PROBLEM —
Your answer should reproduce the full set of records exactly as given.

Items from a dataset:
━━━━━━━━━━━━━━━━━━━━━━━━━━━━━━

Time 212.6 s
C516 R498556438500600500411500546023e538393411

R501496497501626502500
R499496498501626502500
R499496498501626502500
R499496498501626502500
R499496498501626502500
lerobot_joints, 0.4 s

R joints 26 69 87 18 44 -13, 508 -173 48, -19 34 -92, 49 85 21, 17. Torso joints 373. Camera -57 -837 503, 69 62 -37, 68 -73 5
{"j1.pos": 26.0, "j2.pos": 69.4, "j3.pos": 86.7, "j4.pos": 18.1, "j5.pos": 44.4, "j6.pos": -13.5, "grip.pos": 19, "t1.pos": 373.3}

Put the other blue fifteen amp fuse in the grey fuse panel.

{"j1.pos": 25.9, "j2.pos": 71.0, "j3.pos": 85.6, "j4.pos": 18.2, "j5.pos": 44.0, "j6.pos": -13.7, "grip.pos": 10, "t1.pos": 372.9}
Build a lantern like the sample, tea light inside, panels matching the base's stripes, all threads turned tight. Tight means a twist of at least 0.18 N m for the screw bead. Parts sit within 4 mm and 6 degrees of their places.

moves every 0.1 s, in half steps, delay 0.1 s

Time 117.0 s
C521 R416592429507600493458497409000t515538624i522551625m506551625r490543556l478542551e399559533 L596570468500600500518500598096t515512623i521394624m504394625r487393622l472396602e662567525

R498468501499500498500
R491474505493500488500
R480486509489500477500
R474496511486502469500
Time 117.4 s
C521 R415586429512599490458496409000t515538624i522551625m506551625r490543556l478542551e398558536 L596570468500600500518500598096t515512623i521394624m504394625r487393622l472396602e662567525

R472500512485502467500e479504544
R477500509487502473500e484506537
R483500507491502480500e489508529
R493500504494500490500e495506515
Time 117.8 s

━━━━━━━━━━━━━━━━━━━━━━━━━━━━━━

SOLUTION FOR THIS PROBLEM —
Time 212.6 s
C516 R498556438500600500411500546023e538393411

R501496497501626502500
R499496498501626502500
R499496498501626502500
R499496498501626502500
R499496498501626502500
lerobot_joints, 0.4 s

R joints 26 69 87 18 44 -13, 508 -173 48, -19 34 -92, 49 85 21, 17. Torso joints 373. Camera -57 -837 503, 69 62 -37, 68 -73 5
{"j1.pos": 26.0, "j2.pos": 69.4, "j3.pos": 86.7, "j4.pos": 18.1, "j5.pos": 44.4, "j6.pos": -13.5, "grip.pos": 19, "t1.pos": 373.3}

Put the other blue fifteen amp fuse in the grey fuse panel.

{"j1.pos": 25.9, "j2.pos": 71.0, "j3.pos": 85.6, "j4.pos": 18.2, "j5.pos": 44.0, "j6.pos": -13.7, "grip.pos": 10, "t1.pos": 372.9}
Build a lantern like the sample, tea light inside, panels matching the base's stripes, all threads turned tight. Tight means a twist of at least 0.18 N m for the screw bead. Parts sit within 4 mm and 6 degrees of their places.

moves every 0.1 s, in half steps, delay 0.1 s

Time 117.0 s
C521 R416592429507600493458497409000t515538624i522551625m506551625r490543556l478542551e399559533 L596570468500600500518500598096t515512623i521394624m504394625r487393622l472396602e662567525

R498468501499500498500
R491474505493500488500
R480486509489500477500
R474496511486502469500
Time 117.4 s
C521 R415586429512599490458496409000t515538624i522551625m506551625r490543556l478542551e398558536 L596570468500600500518500598096t515512623i521394624m504394625r487393622l472396602e662567525

R472500512485502467500e479504544
R477500509487502473500e484506537
R483500507491502480500e489508529
R493500504494500490500e495506515
Time 117.8 s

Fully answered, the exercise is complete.